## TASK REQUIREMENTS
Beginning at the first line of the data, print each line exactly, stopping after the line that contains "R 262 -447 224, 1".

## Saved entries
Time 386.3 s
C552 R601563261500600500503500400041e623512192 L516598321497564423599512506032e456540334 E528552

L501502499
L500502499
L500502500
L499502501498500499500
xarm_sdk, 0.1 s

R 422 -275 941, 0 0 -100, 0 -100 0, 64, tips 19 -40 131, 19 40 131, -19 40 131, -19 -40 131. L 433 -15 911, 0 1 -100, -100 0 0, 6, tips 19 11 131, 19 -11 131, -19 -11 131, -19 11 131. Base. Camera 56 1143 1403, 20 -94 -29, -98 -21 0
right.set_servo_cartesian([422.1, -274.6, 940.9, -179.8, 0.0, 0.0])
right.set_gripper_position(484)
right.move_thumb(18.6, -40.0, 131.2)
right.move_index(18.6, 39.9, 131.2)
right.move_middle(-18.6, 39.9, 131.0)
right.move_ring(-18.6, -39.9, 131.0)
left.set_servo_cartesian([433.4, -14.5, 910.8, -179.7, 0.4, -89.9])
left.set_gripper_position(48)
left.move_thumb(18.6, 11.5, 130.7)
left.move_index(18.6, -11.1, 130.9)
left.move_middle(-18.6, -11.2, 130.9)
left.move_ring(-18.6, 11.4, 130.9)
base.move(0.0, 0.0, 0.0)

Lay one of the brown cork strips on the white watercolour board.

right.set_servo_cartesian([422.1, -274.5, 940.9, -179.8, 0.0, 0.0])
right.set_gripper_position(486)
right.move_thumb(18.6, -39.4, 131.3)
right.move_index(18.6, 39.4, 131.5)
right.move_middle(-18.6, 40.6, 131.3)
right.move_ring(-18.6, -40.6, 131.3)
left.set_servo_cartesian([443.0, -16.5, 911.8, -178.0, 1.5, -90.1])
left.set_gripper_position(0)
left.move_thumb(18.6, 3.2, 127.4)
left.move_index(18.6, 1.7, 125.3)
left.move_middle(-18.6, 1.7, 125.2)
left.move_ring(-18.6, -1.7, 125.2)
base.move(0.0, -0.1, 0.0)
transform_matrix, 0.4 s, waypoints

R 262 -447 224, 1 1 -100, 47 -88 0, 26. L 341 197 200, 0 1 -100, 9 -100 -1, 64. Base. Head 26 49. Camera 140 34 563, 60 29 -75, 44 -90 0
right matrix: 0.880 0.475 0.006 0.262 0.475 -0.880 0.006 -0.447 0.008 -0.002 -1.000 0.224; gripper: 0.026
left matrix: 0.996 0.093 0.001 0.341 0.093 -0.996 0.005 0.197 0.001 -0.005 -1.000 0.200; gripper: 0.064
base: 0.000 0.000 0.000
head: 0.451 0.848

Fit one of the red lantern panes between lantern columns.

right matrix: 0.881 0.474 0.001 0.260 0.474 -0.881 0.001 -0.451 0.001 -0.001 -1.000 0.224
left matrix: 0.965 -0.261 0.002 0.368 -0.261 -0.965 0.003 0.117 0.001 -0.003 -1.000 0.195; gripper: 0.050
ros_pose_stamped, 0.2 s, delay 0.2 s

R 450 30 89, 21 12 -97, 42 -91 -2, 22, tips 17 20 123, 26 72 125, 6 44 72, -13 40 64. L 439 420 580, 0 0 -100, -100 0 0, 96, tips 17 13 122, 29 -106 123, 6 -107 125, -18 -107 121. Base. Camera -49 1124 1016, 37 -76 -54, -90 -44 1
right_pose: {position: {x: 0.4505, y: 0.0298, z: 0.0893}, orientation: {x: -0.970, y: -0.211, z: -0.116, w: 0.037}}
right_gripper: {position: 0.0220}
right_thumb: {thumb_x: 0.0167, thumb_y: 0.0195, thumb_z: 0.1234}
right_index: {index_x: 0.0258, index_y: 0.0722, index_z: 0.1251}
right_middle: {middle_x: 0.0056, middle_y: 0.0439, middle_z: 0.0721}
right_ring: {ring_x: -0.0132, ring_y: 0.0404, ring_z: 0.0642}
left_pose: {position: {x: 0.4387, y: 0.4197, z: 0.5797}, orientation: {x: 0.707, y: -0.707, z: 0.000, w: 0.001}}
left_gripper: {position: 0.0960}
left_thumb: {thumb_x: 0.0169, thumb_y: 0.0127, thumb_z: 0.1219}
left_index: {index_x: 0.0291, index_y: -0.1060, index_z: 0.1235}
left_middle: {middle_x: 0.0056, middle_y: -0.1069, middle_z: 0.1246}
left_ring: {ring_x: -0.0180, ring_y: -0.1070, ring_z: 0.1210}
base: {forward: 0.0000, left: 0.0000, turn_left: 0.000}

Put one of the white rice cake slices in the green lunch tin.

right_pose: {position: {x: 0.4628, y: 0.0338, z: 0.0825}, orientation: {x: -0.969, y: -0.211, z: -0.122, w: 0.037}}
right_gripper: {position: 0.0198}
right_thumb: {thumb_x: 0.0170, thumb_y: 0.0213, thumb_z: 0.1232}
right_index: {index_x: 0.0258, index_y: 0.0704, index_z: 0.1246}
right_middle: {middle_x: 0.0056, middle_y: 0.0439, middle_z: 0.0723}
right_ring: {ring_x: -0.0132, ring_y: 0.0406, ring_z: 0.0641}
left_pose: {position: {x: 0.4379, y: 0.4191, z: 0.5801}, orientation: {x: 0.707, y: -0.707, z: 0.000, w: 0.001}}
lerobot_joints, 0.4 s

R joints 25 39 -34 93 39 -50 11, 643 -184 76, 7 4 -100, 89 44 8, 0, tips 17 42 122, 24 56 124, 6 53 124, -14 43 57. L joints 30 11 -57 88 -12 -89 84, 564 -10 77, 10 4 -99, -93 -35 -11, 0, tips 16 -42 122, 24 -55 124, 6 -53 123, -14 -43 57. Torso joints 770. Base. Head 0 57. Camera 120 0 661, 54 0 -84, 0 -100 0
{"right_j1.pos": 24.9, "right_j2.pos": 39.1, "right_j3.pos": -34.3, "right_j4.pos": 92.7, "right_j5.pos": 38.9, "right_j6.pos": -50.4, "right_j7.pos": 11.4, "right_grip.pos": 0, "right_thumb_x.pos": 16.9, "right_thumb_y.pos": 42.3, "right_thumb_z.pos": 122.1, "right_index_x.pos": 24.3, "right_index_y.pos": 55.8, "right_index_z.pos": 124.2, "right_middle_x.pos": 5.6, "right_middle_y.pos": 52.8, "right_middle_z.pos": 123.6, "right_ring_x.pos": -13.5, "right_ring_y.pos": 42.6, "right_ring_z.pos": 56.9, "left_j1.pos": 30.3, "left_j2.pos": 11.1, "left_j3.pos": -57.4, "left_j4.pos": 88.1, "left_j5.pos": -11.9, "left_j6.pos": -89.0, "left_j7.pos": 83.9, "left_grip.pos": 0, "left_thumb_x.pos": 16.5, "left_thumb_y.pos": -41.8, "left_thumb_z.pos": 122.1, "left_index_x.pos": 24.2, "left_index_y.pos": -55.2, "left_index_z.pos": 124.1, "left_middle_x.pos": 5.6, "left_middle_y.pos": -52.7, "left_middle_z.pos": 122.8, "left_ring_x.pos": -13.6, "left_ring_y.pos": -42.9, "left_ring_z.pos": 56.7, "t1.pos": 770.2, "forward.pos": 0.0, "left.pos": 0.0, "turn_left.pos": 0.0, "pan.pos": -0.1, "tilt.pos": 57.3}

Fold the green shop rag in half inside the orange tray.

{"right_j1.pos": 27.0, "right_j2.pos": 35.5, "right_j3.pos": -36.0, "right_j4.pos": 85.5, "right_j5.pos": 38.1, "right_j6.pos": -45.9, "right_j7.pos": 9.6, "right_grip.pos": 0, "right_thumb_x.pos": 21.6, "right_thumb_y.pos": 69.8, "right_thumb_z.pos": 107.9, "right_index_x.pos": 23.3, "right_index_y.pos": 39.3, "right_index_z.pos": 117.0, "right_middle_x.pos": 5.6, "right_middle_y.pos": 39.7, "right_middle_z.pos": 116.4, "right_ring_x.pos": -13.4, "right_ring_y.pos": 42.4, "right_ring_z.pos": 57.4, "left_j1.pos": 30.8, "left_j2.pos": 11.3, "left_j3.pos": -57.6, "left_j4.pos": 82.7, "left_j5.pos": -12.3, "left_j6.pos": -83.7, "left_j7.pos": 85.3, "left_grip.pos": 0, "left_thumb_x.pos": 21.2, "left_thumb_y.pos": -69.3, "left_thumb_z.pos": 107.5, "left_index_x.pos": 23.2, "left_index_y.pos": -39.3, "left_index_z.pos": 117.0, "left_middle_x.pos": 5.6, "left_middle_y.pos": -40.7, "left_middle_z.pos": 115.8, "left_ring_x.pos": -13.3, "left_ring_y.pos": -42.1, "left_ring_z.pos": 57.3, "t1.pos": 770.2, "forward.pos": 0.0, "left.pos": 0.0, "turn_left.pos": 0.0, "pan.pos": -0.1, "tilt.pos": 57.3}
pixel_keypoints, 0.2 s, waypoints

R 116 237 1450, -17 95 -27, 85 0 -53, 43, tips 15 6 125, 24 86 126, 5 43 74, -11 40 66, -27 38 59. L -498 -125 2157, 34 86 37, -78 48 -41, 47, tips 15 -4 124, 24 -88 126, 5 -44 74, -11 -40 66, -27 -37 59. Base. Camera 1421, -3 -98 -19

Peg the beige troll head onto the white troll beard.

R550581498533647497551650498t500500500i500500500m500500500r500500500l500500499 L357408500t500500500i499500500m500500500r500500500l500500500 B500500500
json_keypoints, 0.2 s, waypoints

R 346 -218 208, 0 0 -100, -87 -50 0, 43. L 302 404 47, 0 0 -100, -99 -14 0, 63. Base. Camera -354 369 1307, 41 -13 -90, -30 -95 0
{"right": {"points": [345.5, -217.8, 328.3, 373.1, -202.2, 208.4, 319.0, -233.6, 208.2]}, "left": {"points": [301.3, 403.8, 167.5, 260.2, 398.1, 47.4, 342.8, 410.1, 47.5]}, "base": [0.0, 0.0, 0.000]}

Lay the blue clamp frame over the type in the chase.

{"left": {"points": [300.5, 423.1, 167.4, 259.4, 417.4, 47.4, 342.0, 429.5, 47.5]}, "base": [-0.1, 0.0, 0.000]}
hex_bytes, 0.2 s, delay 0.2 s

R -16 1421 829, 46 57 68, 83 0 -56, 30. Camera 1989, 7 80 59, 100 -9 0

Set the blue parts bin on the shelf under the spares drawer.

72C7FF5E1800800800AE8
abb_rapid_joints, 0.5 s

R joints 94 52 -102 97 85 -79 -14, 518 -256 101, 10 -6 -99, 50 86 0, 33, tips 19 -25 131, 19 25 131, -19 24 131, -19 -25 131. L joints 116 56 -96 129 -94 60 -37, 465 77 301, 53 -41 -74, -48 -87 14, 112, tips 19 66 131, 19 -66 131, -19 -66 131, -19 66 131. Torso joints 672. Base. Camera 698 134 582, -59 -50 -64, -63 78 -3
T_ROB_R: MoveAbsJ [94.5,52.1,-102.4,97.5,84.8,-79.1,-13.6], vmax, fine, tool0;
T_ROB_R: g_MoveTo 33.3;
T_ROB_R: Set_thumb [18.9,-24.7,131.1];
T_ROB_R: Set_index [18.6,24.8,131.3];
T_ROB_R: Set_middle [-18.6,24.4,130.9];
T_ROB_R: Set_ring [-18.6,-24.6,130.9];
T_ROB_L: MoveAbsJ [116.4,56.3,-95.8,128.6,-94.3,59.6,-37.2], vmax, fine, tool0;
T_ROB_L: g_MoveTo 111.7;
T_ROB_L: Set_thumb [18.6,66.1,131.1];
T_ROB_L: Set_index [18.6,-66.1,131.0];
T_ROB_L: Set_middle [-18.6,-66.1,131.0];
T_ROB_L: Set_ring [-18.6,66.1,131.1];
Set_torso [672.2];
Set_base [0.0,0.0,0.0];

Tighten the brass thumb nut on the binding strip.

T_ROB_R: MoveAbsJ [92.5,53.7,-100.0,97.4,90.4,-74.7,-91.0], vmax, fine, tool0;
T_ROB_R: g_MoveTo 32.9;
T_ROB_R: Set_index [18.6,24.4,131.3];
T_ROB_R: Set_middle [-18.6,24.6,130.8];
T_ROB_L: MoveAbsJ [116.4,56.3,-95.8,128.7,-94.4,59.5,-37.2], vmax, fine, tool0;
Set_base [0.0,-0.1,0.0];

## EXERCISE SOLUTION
Time 386.3 s
C552 R601563261500600500503500400041e623512192 L516598321497564423599512506032e456540334 E528552

L501502499
L500502499
L500502500
L499502501498500499500
xarm_sdk, 0.1 s

R 422 -275 941, 0 0 -100, 0 -100 0, 64, tips 19 -40 131, 19 40 131, -19 40 131, -19 -40 131. L 433 -15 911, 0 1 -100, -100 0 0, 6, tips 19 11 131, 19 -11 131, -19 -11 131, -19 11 131. Base. Camera 56 1143 1403, 20 -94 -29, -98 -21 0
right.set_servo_cartesian([422.1, -274.6, 940.9, -179.8, 0.0, 0.0])
right.set_gripper_position(484)
right.move_thumb(18.6, -40.0, 131.2)
right.move_index(18.6, 39.9, 131.2)
right.move_middle(-18.6, 39.9, 131.0)
right.move_ring(-18.6, -39.9, 131.0)
left.set_servo_cartesian([433.4, -14.5, 910.8, -179.7, 0.4, -89.9])
left.set_gripper_position(48)
left.move_thumb(18.6, 11.5, 130.7)
left.move_index(18.6, -11.1, 130.9)
left.move_middle(-18.6, -11.2, 130.9)
left.move_ring(-18.6, 11.4, 130.9)
base.move(0.0, 0.0, 0.0)

Lay one of the brown cork strips on the white watercolour board.

right.set_servo_cartesian([422.1, -274.5, 940.9, -179.8, 0.0, 0.0])
right.set_gripper_position(486)
right.move_thumb(18.6, -39.4, 131.3)
right.move_index(18.6, 39.4, 131.5)
right.move_middle(-18.6, 40.6, 131.3)
right.move_ring(-18.6, -40.6, 131.3)
left.set_servo_cartesian([443.0, -16.5, 911.8, -178.0, 1.5, -90.1])
left.set_gripper_position(0)
left.move_thumb(18.6, 3.2, 127.4)
left.move_index(18.6, 1.7, 125.3)
left.move_middle(-18.6, 1.7, 125.2)
left.move_ring(-18.6, -1.7, 125.2)
base.move(0.0, -0.1, 0.0)
transform_matrix, 0.4 s, waypoints

R 262 -447 224, 1 1 -100, 47 -88 0, 26. L 341 197 200, 0 1 -100, 9 -100 -1, 64. Base. Head 26 49. Camera 140 34 563, 60 29 -75, 44 -90 0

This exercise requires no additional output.